Monday, September 12, 2022

The Pillowman


 
The Pillowman
by Martin McDonagh
 
 
A friend lent me a copy of The Pillowman, which is the first play I've read this year, and truthfully, maybe the first since high school.
 
The entire play takes place in a police interrogation room and adjoining prison cell. Two police officers have brought in Katurian for questioning. Initially he doesn't know why. They ask him about some of his short stories (he's written 400 and published 1). In the stories they ask about, bad things happen to children. Eventually the police reveal that two children have died in ways that mirror two of his stories, and a third child is missing. Also that they've arrested Katurian's brother too. It's relevant to note that these are bastard cops who beat Katurian, threaten to torture him, and plan to have him summarily executed by the end of the day.
 
In act 2, Katurian briefly wonders if the whole thing is a frame job. He remembers how his parents tortured his brother when they were kids to inspire Katurian's writing, and how he killed them to protect this brother. The brother is 'slow' as an adult because of it. Eventually, Katurian learns that it was his brother who killed the kids, and thinks he learns which story inspired the third disappearance. Katurian then kills his brother to spare him from being tortured.
 
In act 3, Katurian makes a deal with the police to preserve his stories as 'evidence' in exchange for him confessing in writing to killing the kids, his parents years ago, and his brother in the jail cell. Based on what the brother told Katurian, the police find the final missing kid, who isn't dead, because the brother lied about which story he reenacted. One cop is much more self-righteous about protecting children, but by the end, he realizes Katurian is innocent of those murders, and also that the people Katurian killed had harmed children. He wants to let the writer go, but the other cop is more by the book, and executes Katurian as planned.
 
So there's like, a lot going on here. Let's focus on Katurian's stories and their 'influence' on the brother.

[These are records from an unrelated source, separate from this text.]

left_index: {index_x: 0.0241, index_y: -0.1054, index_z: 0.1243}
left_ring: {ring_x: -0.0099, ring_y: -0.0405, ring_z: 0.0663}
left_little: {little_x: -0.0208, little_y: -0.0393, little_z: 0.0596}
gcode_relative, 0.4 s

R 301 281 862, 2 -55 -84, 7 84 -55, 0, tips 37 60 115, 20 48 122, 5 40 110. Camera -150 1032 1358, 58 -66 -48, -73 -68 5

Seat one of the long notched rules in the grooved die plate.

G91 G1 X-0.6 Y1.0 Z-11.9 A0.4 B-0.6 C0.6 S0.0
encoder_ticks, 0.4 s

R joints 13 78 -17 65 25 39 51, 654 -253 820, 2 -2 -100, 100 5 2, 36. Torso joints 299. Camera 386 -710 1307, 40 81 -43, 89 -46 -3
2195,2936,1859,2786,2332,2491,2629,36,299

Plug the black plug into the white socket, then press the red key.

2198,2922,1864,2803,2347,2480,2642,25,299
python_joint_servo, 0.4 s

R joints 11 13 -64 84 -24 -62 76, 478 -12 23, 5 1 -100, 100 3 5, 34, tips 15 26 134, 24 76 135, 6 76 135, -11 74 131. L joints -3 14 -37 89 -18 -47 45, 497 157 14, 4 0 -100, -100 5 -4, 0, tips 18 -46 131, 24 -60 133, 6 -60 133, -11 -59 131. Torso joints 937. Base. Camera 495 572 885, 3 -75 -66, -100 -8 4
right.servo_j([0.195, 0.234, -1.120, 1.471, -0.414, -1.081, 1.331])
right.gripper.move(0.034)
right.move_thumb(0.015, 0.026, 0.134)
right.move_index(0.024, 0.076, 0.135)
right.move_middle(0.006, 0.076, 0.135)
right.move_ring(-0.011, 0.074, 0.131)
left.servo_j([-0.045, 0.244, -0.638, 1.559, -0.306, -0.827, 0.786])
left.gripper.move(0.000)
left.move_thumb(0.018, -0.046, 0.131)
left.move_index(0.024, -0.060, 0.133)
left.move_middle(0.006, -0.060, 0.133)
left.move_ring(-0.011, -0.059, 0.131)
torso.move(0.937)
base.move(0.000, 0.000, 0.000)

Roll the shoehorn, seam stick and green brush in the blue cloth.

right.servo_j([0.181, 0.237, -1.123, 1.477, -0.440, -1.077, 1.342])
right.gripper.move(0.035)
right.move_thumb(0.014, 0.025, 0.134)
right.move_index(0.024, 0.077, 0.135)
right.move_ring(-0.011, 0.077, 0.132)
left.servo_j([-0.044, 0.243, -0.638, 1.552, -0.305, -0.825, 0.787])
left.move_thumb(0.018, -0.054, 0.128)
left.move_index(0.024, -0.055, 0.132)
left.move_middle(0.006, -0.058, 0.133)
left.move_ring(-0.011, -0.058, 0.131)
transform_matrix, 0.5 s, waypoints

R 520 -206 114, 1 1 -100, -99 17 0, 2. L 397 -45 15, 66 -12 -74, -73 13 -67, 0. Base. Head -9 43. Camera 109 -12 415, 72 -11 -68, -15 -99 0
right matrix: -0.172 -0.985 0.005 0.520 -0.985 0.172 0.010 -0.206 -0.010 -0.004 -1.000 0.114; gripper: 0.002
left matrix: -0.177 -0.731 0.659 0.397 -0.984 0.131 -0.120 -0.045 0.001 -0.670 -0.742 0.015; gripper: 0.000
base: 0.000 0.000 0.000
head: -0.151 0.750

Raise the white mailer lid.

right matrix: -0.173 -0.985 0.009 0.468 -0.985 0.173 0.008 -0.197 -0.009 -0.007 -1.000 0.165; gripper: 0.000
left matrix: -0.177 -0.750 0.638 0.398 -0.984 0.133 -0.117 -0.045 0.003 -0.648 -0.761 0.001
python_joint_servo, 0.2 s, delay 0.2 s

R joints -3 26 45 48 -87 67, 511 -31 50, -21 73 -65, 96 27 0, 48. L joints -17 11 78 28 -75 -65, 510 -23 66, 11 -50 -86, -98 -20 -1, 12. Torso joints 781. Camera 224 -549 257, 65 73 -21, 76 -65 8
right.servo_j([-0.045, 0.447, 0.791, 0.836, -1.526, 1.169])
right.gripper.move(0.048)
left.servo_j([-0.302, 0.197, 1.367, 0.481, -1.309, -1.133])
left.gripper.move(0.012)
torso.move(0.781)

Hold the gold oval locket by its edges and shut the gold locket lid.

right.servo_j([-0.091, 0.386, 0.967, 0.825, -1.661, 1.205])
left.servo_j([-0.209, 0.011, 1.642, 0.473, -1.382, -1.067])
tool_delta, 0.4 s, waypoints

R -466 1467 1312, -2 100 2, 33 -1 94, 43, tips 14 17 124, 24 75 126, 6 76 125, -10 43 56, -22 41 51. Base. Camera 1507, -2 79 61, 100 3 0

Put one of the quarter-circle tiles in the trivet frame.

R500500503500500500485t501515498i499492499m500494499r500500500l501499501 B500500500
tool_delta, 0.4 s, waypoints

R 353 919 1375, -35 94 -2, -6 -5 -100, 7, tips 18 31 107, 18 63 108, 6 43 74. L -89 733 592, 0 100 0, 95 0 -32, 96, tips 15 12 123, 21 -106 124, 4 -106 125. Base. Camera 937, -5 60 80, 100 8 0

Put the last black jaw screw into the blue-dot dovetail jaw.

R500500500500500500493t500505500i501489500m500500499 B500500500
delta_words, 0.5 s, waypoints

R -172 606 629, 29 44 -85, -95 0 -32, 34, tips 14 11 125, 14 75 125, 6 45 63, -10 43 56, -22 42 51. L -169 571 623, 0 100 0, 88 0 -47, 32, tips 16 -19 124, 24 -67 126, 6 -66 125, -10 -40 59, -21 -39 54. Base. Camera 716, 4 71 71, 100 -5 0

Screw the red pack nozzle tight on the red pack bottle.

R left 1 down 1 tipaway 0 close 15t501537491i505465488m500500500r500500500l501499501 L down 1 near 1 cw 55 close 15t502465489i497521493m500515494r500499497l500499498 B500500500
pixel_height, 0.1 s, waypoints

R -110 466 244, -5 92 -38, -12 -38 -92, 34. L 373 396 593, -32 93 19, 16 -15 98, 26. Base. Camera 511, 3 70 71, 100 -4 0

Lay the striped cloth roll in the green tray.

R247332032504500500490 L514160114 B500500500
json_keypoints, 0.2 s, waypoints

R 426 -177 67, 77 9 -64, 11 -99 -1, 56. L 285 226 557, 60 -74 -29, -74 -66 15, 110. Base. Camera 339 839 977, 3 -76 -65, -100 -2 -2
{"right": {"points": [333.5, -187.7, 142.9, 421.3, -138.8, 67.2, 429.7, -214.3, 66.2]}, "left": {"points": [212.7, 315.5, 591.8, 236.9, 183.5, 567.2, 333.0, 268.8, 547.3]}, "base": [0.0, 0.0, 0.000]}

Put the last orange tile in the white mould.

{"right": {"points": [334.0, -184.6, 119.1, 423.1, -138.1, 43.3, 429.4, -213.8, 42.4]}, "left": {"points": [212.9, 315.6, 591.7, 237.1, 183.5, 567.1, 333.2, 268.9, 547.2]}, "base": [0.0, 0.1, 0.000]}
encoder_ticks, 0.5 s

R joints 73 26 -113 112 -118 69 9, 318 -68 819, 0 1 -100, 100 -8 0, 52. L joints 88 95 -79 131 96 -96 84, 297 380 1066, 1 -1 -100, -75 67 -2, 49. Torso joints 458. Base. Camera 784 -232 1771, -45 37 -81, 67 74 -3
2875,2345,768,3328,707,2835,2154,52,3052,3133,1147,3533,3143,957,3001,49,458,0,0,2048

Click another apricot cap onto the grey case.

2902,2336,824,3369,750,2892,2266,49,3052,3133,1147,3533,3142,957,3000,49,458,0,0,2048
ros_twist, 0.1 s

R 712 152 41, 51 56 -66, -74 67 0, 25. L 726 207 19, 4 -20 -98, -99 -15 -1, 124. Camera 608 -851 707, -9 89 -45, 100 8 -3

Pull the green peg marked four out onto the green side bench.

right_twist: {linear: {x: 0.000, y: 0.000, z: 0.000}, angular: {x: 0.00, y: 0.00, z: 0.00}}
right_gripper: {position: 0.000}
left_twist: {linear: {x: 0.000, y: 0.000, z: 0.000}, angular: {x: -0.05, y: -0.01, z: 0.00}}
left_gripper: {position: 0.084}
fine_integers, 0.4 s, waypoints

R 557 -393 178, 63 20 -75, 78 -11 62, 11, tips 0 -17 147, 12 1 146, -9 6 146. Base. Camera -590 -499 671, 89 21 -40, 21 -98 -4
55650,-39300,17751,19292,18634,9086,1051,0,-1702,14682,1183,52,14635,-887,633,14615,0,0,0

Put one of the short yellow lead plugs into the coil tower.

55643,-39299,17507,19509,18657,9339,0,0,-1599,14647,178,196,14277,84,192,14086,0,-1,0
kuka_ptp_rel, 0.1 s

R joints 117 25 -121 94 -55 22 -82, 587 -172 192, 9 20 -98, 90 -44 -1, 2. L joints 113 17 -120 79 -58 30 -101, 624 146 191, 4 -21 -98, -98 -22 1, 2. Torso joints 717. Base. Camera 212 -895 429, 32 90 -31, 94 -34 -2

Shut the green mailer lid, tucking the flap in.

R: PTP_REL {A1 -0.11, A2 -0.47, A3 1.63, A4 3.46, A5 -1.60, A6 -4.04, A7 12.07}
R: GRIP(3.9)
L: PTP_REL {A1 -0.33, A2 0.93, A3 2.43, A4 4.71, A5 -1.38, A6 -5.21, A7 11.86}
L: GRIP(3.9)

Throughout the play, we get a half dozen or more monologues retelling a story, and several of them are acted out in a kind of phantasmagorical dream space. Katurian's stories are kind of awful little fables, akin to the cautionary tales from Der Struwwelpeter, or like, the version of Little Red Riding Hood where the wolf eats her, the end, no one shows up to the rescue - they also have a kind of gallows humor about them.
 
The cops repeatedly express their disgust at the stories and at Katurian for writing them. They say they want to burn the stories, and that even if no children were killed, they would like to execute Katurian over what he's written.
 
(I want to point out something none of the characters notice - both cops and the brother were abused in various ways as kids, and none of their parents were supposedly influenced by 'bad' books. Also worth noting, the stories that the cops find so horrible? Again, we hear 6-7 of them as part of the same play. Ah, democratic freedom of the press!)
 
McDonaugh wrote the play in the 1990s, when, I have to think, he was thinking of the Satanic Panic of the 80s, and the fear of violent song lyrics and video games in the 90s - both examples of the idea that art will harm children or inspire people to act out violent scenarios. It's still relevant today, but also reads differently, contrasted against QAnon's obsession with imaginary child abuse, and the recent Republican campaign to ban hundreds of children's and YA books.